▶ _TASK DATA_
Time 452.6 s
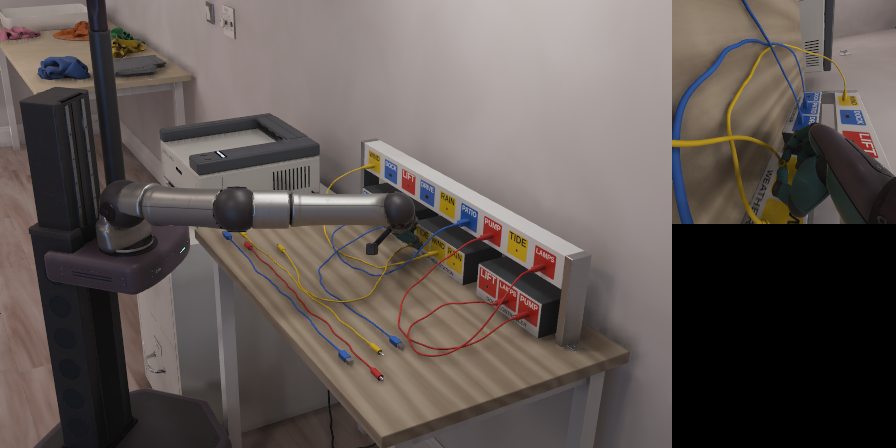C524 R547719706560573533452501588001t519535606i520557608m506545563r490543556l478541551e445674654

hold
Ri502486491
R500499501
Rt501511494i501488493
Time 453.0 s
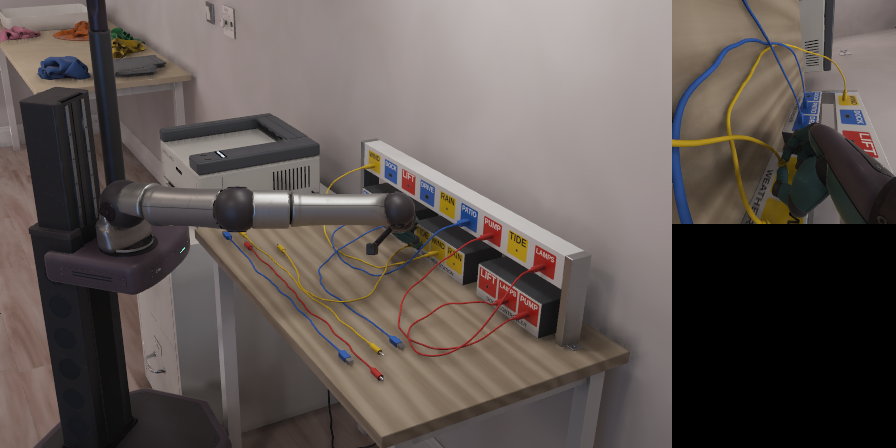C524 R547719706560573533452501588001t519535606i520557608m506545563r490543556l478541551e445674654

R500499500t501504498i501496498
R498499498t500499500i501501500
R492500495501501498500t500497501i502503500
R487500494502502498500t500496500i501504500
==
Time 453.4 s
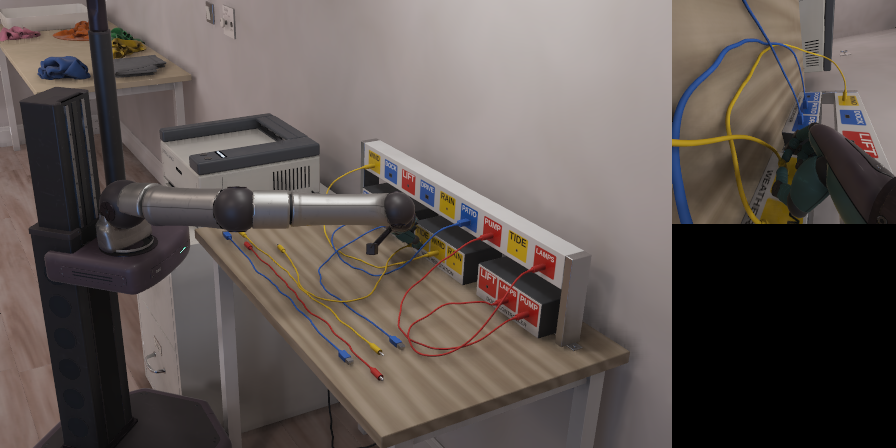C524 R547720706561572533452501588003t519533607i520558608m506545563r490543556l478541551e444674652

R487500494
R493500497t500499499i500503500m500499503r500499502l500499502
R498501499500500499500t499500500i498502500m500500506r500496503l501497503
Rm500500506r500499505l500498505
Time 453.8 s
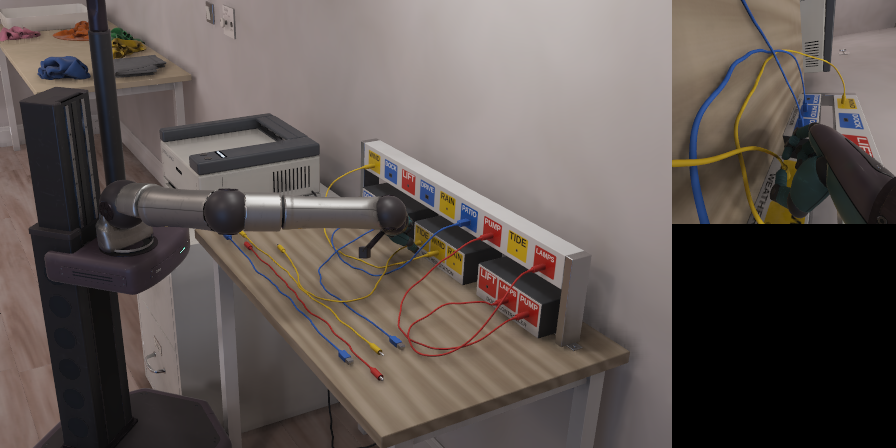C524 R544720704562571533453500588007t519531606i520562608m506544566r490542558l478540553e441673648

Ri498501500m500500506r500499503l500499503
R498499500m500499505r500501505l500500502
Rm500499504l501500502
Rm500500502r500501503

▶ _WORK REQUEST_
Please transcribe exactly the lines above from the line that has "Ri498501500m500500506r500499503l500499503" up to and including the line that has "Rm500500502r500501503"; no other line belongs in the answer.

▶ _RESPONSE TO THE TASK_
Ri498501500m500500506r500499503l500499503
R498499500m500499505r500501505l500500502
Rm500499504l501500502
Rm500500502r500501503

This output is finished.